British Premier David Cameron has told his Cabinet Secretary to release information about the Lockerbie bomber's release; but has not mentioned a public inquiry.

Cameron, visiting the United States for his first meeting at the White House with President Barack Obama since becoming prime minister, was being pressured by US senators to hold a full public inquiry into the scandal.

Lockerbie bomber, Abdelbaset al-Megrahi, is still alive in Libya despite being freed nearly a year ago on compassionate grounds because doctors said he had less than three months to live.

Senior US officials are now alleging that al-Megrahi's release from a Scottish jail was a pre-planned plot orchestrated by BP and former UK officials.

The US government wants to know if the giant oil company used its influence inside the former British government and secured al-Megrahi's release to win over Libya's vast oil resources.

Now, the release of the confidential memos and letters could pave the way for a full British inquiry into the issue.

But, the Americans are not satisfied. Senior US senators meeting the UK premier in Washington demanded that Cameron also push for the return of al-Megrahi from Libya "back to justice" in a British prison.

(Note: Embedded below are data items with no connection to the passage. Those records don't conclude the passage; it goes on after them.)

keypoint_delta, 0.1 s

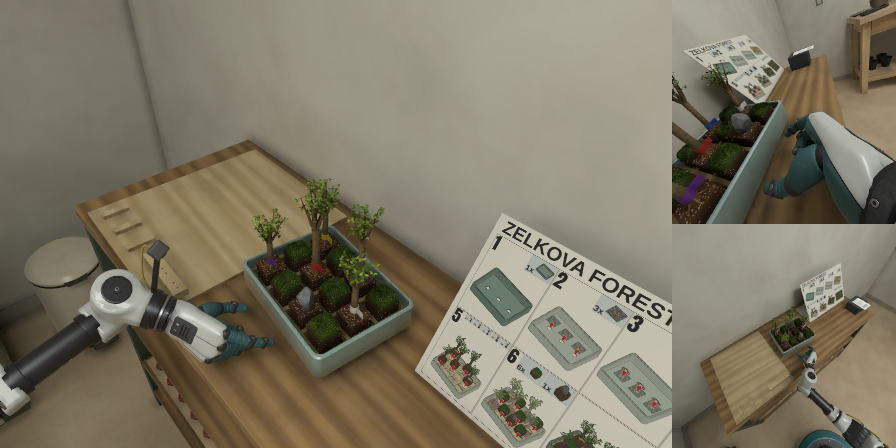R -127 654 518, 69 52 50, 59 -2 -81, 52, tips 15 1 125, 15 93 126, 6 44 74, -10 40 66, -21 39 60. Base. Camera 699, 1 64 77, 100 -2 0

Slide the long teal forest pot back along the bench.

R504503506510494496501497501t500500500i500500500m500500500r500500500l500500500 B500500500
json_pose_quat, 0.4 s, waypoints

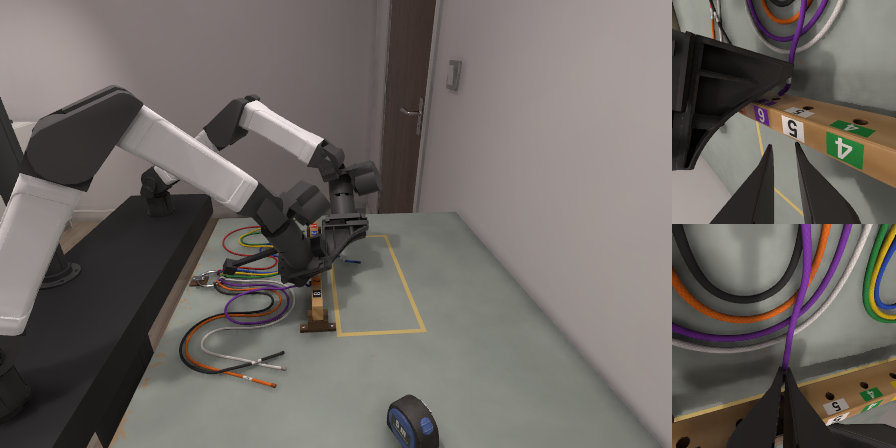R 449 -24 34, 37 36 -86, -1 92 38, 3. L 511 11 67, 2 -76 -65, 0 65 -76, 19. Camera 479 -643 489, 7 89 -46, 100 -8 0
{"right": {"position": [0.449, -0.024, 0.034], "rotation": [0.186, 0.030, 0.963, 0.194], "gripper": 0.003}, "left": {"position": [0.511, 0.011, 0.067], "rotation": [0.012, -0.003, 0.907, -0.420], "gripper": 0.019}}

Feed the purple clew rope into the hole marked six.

The British premier rebuffed the demand saying that the decision to release al-Megrahi was made by the Scottish government and BP's lobbying of British ministers was inconsequential.

"I am asking the Cabinet Secretary in the UK to go back over all the paperwork and see if there is anything else that should be released so there is the clearest possible picture out there of what decision was taken and why," Cameron said in Washington.

“I do not currently think that another inquiry is the right way to go. I don't need an inquiry to tell me what I already know, which is that it was a bad decision,” he added.

“It was a bad decision, it shouldn't have been made. This was the biggest mass murderer in British history,” he further explained.

The British prime minister also added that it was for BP to “answer (for) what activities they undertook.”